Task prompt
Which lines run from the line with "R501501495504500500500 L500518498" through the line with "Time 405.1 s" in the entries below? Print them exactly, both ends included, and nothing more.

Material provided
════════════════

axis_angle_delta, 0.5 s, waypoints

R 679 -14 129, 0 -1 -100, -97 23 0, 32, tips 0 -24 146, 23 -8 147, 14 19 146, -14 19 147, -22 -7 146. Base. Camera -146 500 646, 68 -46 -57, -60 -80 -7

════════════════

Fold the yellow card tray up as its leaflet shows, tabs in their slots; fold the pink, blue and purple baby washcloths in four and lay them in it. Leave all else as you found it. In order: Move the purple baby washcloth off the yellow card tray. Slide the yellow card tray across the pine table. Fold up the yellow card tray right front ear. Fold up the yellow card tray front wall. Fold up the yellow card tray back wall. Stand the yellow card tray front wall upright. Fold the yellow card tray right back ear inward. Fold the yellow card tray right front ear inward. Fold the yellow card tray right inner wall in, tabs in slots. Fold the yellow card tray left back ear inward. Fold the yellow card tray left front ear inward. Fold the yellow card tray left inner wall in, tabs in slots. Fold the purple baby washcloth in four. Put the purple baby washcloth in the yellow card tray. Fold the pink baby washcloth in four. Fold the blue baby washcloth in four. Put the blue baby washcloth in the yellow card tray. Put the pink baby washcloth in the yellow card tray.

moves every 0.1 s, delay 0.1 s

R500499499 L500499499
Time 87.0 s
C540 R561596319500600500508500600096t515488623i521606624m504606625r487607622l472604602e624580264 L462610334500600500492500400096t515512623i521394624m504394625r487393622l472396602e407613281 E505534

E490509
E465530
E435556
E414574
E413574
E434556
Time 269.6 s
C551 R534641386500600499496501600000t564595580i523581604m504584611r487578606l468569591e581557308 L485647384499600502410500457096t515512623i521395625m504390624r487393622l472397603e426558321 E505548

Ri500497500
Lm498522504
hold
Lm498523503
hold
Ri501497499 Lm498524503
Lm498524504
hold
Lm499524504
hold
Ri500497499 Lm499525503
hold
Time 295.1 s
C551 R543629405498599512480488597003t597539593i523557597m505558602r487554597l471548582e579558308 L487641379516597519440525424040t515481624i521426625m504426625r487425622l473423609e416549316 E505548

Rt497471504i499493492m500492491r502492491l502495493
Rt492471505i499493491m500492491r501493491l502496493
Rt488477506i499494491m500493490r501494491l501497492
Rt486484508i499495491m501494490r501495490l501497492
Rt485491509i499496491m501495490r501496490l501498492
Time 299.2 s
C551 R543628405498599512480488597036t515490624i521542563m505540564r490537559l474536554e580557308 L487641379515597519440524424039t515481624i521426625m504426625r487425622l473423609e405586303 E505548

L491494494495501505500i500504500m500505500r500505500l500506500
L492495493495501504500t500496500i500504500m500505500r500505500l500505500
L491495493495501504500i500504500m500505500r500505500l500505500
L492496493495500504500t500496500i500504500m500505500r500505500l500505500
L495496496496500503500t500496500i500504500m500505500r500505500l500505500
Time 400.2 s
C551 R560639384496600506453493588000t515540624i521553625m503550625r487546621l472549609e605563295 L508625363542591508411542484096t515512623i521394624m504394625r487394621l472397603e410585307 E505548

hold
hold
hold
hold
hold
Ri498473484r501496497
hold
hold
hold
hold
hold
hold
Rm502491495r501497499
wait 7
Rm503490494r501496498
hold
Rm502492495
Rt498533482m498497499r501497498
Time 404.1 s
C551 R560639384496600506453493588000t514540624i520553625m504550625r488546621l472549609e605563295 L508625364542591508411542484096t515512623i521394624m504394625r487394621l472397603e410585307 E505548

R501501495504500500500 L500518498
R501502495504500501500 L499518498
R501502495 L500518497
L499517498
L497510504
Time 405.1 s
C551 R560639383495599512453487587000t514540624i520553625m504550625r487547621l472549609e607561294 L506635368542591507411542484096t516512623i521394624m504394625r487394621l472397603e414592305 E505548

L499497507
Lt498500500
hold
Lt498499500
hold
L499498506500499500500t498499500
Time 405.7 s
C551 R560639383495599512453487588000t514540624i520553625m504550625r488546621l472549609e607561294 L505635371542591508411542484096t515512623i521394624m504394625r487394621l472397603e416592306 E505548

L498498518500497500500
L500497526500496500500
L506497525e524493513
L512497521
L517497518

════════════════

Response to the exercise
R501501495504500500500 L500518498
R501502495504500501500 L499518498
R501502495 L500518497
L499517498
L497510504
Time 405.1 s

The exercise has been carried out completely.